La Tribune publiait, la semaine dernière, un article sur l’évasion fiscale des géants de l’e-commerce, dont on peut retrouver un extrait ici. Les chiffres sont sans appel. Amazon déclare 4 milliards d’euros de chiffre d’affaires au Luxembourg et… 25 petits millions en France. Google ne déclare que 40 millions pour 800 millions. Ebay aurait payé 33 euros d’impôts sur les sociétés en 2008, Amazon rien.
Cela montre une distorsion de concurrence très nette, entre ces géants américains basés au Luxembourg, en Irlande ou autres pays «low-taxes» de l’UE, et les opérateurs français, la FNAC en tête (concurrent direct d’Amazon). Plus, cela représente un manque à gagner de 400 millions d’euros pour l’Etat français et devrait représenter 1 milliard d’euros en 2014.
En effet, une directive de 2002 de la Commission européenne, dont le but était de favoriser le commerce électronique, a prévu une dérogation pour les services de radiodiffusion et de télévision et à certains services fournis par voie électronique.
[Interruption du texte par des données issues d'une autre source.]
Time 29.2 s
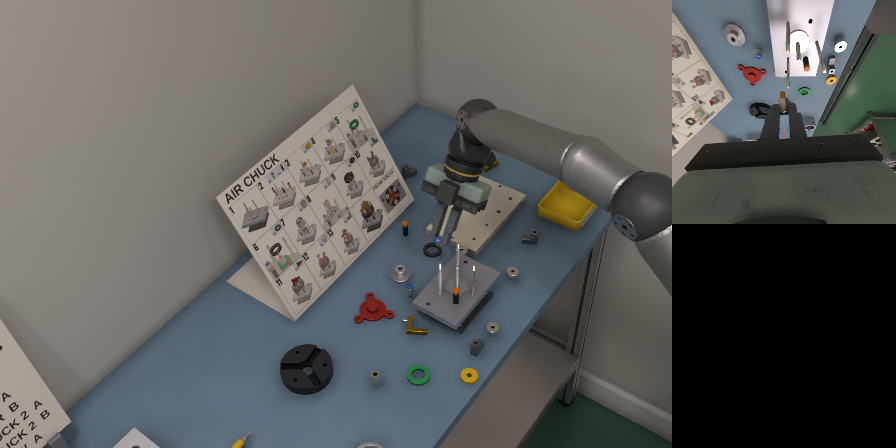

Cette dérogation dit que la TVA est établie dans le pays où la société est basée et ce, même si elle fournit un service ou livre un produit dans un autre pays de l’UE ; la TVA intracommunautaire ne s’applique pas. Ce principe ne devrait être abrogé qu’au 1er janvier 2015, par le «paquet TVA» de la communauté européenne.
La mise en œuvre de la monnaie unique européenne est un des grands œuvres du duo Kohl-Mitterrand. Le deal non-officiel est que la France a soutenu sans réserve la réunification allemande, en fermant les yeux sur des peurs vieilles d’un demi-siècle (et, également, la peur de laisser filer définitivement le leadership européen vers l’Allemagne), en échange de l’abandon du Deutsche Mark, qui a été douloureux symboliquement pour l’Allemagne.
La gestion de cette monnaie a été confiée à la BCE (basée en Allemagne) avec, pour seule règle, d’éviter l’inflation, et a été couplée aux fameux «critères de Maastricht» (3% de déficit et 60% de dette par rapport au PIB). C’est-à-dire, globalement, une politique monétaire forte, à l’allemande. L’ombre du Mark plane sur l’Euro, depuis sa création.
Quid de l’harmonisation des politiques budgétaires et fiscales, qui aurait dû précéder le lancement de l’Euro ? Impasse totale… C’est que Kohl et Mitterrand ont fait un pari. Pour eux, attendre d’harmoniser ces politiques dans des pays ayant autant de différences, tant économiques que culturelles, aurait stoppé la construction économique européenne. Constat certainement vrai. Alors, ils ont sciemment décidé de mettre la charrue avant les bœufs, en faisant le pari que l’avènement de l’Euro servirait de catalyseur à la nécessaire harmonisation.
Dix-huit ans après le Traité de Maastricht, ce pari, osé mais respectable, a toutes les allures d’un échec. L’harmonisation, notamment fiscale, n’a que très peu progressé. Les pays se sont livrés et se livrent encore une guerre fiscale fratricide, alors que l’Europe devait être un bloc économique homogène face aux USA et à la Chine.
L’Irlande, par exemple, a joué sur deux tableaux : elle a profité des aides européennes et a pratiqué à outrance le dumping fiscal. Las, elle est aujourd’hui en train de s’effondrer et de céder des pans de son économie à des pays plus accueillants (Dell pour la Pologne, par exemple). Elle périt par le glaive qu’elle a abondamment manié.
La fuite fiscale des géants du Net américain n’est qu’une illustration de cette faillite. Ceux-ci se sont très logiquement engouffrés dans les failles de la construction européenne, en profitant de cette hétérogénéité en plus renforcée par la directive de 2002, citée plus haut. L’Europe, qui devait faire bloc, est un gruyère.
La situation terrible de la Grèce, qui est entrée dans l’Euro en trichant et a persévéré dans une politique hors des critères, alors que les autres pays européens fermaient les yeux, est une autre illustration bien plus terrible de cet échec. Le pari de Mitterrand et Kohl est malheureusement en train d’être perdu … il n’est peut-être pas trop tard pour redresser la barre, mais l’issue est au moins très incertaine.